Reporter: Vina Elvira | Editor: Noverius Laoli
KONTAN.CO.ID - JAKARTA. PT Sampoerna Agro Tbk (SGRO) menargetkan pertumbuhan produksi tandan buah segar (TBS) dan minyak kelapa sawit (CPO) sebesar 6%-12% dibandingkan dengan pencapaian pada tahun lalu.
Manajemen menilai, harga jual CPO selama periode awal tahun ini juga terpantau masih berada pada level yang positif.
Meskipun begitu, SGRO belum bisa bicara lebih detail terkait proyeksi pendapatan dan laba di tahun 2022, lantaran hal ini akan sangat bergantung pada mekanisme pasar serta fluktuasi harga jual CPO.
Head of Investor Relation Sampoerna Agro, Stefanus Darmagiri mengungkapkan, untuk mengoptimalkan kinerja di tahun ini, SGRO memiliki beberapa rencana bisnis. Di antaranya, akan melanjutkan program intensifikasi kebun yang telah dijalankan selama beberapa tahun guna meningkatkan produktifitas ke depannya.
Baca Juga: Harus Tambah Modal Jadi Rp 3 Triliun Tahun 2022, Ini Daftar 31 Bank Swasta Kecil
"Lalu digitalisasi untuk dapat meningkatkan monitoring, efektifitas produksi dan efisiensi kerja di kebun," ungkap Stefanus, saat dihubungi Kontan.co.id, Jumat (28/1).
Dia melanjutkan, Sampoerna juga akan terus berupaya memperkuat profil keuangan yang dapat meningkatkan posisi neraca keuangan perusahaan ke depannya.
Sebagai contoh, pada tahun 2020 dan 2021, SGRO telah menerbitkan obligasi dan sukuk berkelanjutan dengan total emisi Rp 1,2 triliun sebagai bagian strategi keuangan untuk debt reprofiling.
Tak hanya itu, Stefanus menyebut, beberapa waktu lalu Sampoerna Agro juga baru saja mendapatkan kenaikan peringkat rating untuk obligasi dan Sukuk Ijarah Berkelanjutan I dan II Sampoerna Agro dari Pefindo menjadi idA.

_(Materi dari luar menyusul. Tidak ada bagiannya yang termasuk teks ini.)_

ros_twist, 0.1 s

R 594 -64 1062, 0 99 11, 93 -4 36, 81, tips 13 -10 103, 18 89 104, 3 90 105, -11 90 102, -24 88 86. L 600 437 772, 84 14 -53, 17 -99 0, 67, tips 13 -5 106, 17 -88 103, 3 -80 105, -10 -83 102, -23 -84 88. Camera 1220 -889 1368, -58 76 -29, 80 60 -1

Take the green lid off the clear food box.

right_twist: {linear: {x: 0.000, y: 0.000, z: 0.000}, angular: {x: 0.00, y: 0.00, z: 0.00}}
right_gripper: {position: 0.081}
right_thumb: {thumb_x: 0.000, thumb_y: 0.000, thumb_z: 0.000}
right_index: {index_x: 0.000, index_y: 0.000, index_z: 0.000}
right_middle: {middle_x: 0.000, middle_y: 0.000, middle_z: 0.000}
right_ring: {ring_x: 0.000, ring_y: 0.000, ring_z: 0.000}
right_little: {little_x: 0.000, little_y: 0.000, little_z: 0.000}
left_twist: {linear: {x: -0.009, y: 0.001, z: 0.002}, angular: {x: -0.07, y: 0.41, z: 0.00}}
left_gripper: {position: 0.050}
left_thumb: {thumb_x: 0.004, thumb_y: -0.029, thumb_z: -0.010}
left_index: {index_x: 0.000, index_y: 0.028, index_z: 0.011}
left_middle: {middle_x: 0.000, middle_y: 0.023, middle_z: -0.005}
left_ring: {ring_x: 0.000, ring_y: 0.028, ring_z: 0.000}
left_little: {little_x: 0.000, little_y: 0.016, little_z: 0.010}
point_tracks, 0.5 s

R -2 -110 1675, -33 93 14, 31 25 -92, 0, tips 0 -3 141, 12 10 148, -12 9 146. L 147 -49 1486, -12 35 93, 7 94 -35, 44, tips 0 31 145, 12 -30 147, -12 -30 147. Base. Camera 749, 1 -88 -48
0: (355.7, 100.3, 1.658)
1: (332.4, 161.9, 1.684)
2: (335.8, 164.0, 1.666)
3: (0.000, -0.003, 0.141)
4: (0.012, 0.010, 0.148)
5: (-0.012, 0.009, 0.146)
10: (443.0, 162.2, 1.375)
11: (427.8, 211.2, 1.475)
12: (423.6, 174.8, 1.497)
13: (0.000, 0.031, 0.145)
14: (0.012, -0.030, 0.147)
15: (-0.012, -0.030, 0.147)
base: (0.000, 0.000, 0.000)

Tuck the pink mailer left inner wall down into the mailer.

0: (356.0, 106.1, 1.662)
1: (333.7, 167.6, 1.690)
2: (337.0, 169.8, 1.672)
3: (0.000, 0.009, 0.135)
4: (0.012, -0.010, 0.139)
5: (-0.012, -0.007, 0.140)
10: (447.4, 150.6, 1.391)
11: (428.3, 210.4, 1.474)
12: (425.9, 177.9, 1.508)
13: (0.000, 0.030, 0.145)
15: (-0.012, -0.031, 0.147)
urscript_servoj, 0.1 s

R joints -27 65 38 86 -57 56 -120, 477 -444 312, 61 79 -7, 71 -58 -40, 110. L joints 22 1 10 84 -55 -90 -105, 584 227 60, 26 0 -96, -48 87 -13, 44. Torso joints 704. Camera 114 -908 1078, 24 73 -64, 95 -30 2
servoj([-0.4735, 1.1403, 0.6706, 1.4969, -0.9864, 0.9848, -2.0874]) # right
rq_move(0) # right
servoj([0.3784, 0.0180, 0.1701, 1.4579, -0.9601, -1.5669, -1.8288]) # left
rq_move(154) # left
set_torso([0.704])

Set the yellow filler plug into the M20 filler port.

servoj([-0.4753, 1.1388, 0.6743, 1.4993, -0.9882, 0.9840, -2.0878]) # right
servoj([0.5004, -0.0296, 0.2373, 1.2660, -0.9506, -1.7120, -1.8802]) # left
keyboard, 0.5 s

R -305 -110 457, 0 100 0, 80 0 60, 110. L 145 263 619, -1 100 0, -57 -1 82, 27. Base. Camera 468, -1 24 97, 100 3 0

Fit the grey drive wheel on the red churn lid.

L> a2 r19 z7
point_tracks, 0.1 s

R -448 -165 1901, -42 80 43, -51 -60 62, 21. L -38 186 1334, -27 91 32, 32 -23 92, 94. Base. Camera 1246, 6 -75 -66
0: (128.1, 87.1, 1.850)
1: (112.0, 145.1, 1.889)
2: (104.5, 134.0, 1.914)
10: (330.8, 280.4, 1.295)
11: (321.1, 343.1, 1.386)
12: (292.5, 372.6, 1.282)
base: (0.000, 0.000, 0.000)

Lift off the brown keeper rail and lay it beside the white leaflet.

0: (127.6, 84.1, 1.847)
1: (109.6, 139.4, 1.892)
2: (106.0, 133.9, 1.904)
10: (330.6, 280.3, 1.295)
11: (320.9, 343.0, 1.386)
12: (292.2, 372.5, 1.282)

Baca Juga: Penuhi Aturan Modal, Sejumlah Bank Kecil Umumkan Kedatangan Investor Baru
Sementara untuk ekspansi pembangunan pabrik kelapa sawit (PKS) baru, kata dia, masih dalam proses kajian. "Untuk pembangunan PKS ke depannya masih dalam proses kajian," tuturnya.
Di tahun ini, SGRO menganggarkan alokasi belanja modal atau capital expenditure (Capex) sekitar Rp Rp 400 miliar - Rp 600 miliar.
Rencananya, 50% dari dana capex tersebut akan digunakan untuk pengembangan perkebunan, sementara sisanya sebagai modal untuk pemeliharaan aset tetap, seperti bangunan, infrastruktur, dan mesin. "Untuk prioritas dana akan berasal dari kas internal," pungkas Stefanus.
Terkait review bisnis di sepanjang 2021, Stefanus hanya bisa menyampaikan bahwa kinerja keuangan SGRO akan lebih baik dibandingkan tahun lalu.
Baca Juga: Kinerja Sektor Konsumer Primer, Rindu Daya Beli Konsumen Pulih
Adapun, berdasarkan catatan Kontan.co.id, SGRO berhasil membukukan kinerja yang positif setidaknya selama sembilan bulan pertama 2021. Dari sisi top line, pendapatan SGRO tercatat mencapai Rp 3,90 triliun, naik 72,01% dari pendapatan per kuartal ketiga 2020 sebesar Rp 2,25 triliun.
Sedangkan untuk bottom line, perusahaan ini berhasil meraup laba bersih senilai Rp 509,66 miliar. Melesat dari periode yang sama tahun 2020 yang hanya mencapai Rp 17,77 miliar.